History

France
- Name: Duc de la Vauguyon
- Builder: André-François Normand, Honfleur
- Laid down: April 1778
- Launched: April 1779
- Captured: June 1779

Great Britain
- Name: HMS Duc de la Vauginon
- Acquired: June 1779 (by capture)
- Fate: Foundered December 1779

General characteristics
- Type: Cutter
- Tons burthen: 16430⁄94 (bm)
- Length: 68 ft 1 in (20.75 m) (overall); 51 ft 9+3⁄4 in (15.8 m) (keel);
- Beam: 24 ft 5 in (7.44 m)
- Depth of hold: 9 ft 7 in (2.92 m)
- Propulsion: Sails
- Sail plan: Schooner
- Armament: Privateer: 14 cannon; British service: 12 × 4-pounder guns;

= HMS Duc de la Vauginon =

Cutter of the Royal Navy

HMS Duc de la Vaguinon (or Duc de la Vaugignon) was the French privateer cutter Duc de la Vauguyon, launched in 1779, that the British captured later that same year.
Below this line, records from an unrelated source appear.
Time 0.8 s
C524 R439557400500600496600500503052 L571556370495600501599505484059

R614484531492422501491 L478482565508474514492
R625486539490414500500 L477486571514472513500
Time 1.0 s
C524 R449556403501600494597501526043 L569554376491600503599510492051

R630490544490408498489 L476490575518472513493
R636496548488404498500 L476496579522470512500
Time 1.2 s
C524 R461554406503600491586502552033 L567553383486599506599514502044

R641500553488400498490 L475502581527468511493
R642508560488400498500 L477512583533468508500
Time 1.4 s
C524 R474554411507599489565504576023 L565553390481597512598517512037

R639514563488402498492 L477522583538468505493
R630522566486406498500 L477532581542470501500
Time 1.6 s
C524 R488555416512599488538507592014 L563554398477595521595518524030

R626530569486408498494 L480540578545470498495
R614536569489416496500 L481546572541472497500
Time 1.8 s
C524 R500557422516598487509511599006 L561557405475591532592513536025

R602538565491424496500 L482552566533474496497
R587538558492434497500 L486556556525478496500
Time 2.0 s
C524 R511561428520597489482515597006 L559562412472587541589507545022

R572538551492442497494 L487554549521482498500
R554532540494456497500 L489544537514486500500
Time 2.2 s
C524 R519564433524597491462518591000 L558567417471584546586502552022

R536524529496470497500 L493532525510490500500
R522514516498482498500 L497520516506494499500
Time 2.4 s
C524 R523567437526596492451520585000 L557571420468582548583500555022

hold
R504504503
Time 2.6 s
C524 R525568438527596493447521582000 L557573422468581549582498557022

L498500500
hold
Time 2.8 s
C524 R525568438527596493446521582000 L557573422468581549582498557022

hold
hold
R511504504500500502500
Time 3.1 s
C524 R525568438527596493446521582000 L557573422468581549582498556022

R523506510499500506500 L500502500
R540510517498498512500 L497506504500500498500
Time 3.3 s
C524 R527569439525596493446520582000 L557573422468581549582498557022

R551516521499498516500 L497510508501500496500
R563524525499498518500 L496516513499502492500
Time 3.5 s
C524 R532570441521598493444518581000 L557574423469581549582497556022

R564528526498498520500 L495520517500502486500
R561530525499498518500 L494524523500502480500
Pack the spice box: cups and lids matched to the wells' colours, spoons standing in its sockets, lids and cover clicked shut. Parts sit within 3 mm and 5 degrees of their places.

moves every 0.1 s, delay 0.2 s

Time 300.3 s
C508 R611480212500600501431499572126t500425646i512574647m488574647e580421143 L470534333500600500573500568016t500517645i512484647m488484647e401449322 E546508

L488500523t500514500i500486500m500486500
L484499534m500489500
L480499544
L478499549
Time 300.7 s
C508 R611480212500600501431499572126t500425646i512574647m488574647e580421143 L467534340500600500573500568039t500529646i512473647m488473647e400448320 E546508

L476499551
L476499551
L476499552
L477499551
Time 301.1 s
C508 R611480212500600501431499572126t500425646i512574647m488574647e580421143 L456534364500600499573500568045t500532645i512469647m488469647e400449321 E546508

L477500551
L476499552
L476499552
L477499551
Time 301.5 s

The British took her into the Royal Navy, but she was almost immediately lost; her total career lasted only about nine months.

==Origins==
Duc de la Vauginon was probably built at Honfleur. She was launched on 20 March 1779. Her first captain was Nicolas Roger, in April. However, Commandant Marin Le Page replaced him. (Note: Demerliac also has an entry showing her as being from Dunkirk.)

==Capture==
, Captain James Montague, and Countess of Scarborough, Captain Thomas Piercy, shared in the capture, on 17 June 1779, of the French privateers Due de la Vauguyon and Comte de Maurepas. Medea captured Due de la Vauguyon (or Duc de Lavaugnon) of Dunkirk, a cutter of 14 guns and 98 men, after a fight of an hour. The fight cost the French four men killed and ten wounded; Medea had no casualties. The British took her into service as Duc de la Vauginon.}

Duc de la Vauguyon had captured and ransomed a lobster smack sailing from Norway to Britain. The master of the smack informed Montague that the privateer had had a consort. Medeas rigging was too cut up for her to pursue the consort, so Montague sent Piercy after her. Piercy caught up with Compte de Maurepas after a few hours and the privateer struck without resistance. (Note: Demerliac and English records give her name as Comtesse de Maurepas, and her origin as Boulogne. The letter reporting her capture gives her name as above, and her origin as Dunkirk.)

==Fate==
Between September and November 1779, Duc De La Vauginon underwent coppering and fitting at Deptford. She was commissioned in September under the command of Lieutenant Charles Jordan. He was still in command when she went missing around 15 December 1779 during a storm in the North Sea.